The present invention attempts to optimize MQ-9 Unmanned-Aerial-Vehicle (UAV) wing design by finding the angle-of-attack (AoA) that will produce the best lift-to-drag (L/D) ratio. The flow conditions were formulated before simulating the wings in a turbulent flow model for each angle of attack. Specific parameters such as the air density, dynamic viscosity, and speed were considered and placed into the grid.txt file which the Flowsquare software utilizes. A Reynolds-Averaged-Navier-Stokes (RANS) model was used in Flowsquare due to eddies not being an integral part of calculating lift and drag forces and certain time constraints. After each simulation for each AoA was completed, the velocity and pressure data files produced by Flowsquare were converted into quantities that represented drag to drag coefficient ratios and lift to lift coefficient ratios through C code. To calculate the lift and drag coefficients, the NASA FoilSim Js software was used to approximate these missing quantities by using the camber height, thickness, and AoA for each trial. The resulting lift and drag forces were calculated and the lift-to-drag ratios were graphed with the AoAs.

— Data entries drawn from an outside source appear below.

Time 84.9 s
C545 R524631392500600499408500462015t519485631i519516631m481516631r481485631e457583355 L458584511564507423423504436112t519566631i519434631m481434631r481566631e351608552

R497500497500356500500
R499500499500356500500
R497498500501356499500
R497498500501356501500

The results of the study suggest that the best AoA for the Drela GW-19 airfoil used in the MQ-9 Reaper is approximately 2 degrees. Future work would include implementing this specific airfoil in a CAD model of an MQ-9 Reaper and using a 3D CFD software such as ANSYS Fluent or Autodesk CFD to simulate a wind tunnel similar to the one created in this study. Some other areas of future work would include smaller increments of AoAs for better precision and experimental verification of results using a UAV model in a wind tunnel. I have started to test a 3D CAD Model of the proposed design, as shown in FIGS. 5 and 6.

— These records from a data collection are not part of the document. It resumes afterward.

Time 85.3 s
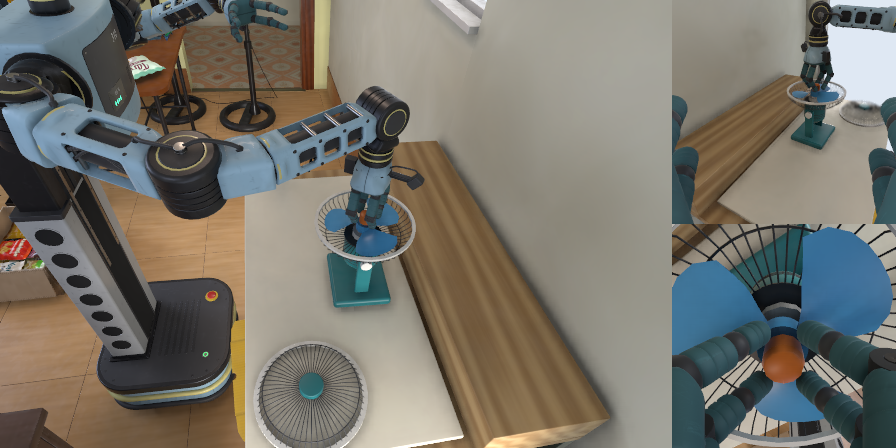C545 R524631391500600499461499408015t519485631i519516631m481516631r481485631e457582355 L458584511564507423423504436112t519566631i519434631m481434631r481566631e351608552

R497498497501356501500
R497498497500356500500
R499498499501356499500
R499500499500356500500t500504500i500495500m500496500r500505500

1. A method for optimizing MQ-9 Unmanned-Aerial-Vehicle (UAV) wing design, the method comprising:
formulating flow conditions;
simulating wings in a turbulent flow model for each angle of attack; and
finding the angle-of-attack (AoA) to produce the best lift-to-drag (L/D) ratio.
2. The method of claim 1, wherein the flow conditions include at least one parameter selected from the group consisting of air density, dynamic viscosity, and speed.
3. The method of claim 1, wherein the simulating comprises using Flowsquare.
4. The method of claim 3, wherein a Reynolds-Averaged-Navier-Stokes (RANS) model is used in Flowsquare.
5. The method of claim 3, wherein, after each simulation for each AoA is completed, velocity and pressure data files produced by Flowsquare are converted into quantities that represented drag to drag coefficient ratios and lift to lift coefficient ratios through C code.
6. The method of claim 5, wherein, to calculate lift and drag coefficients, the NASA FoilSim Js software is used to approximate these missing quantities by using the camber height, thickness, and AoA for each trial.
7. The method of claim 6, wherein the resulting lift and drag forces are calculated and the lift-to-drag ratios are graphed with the AoAs.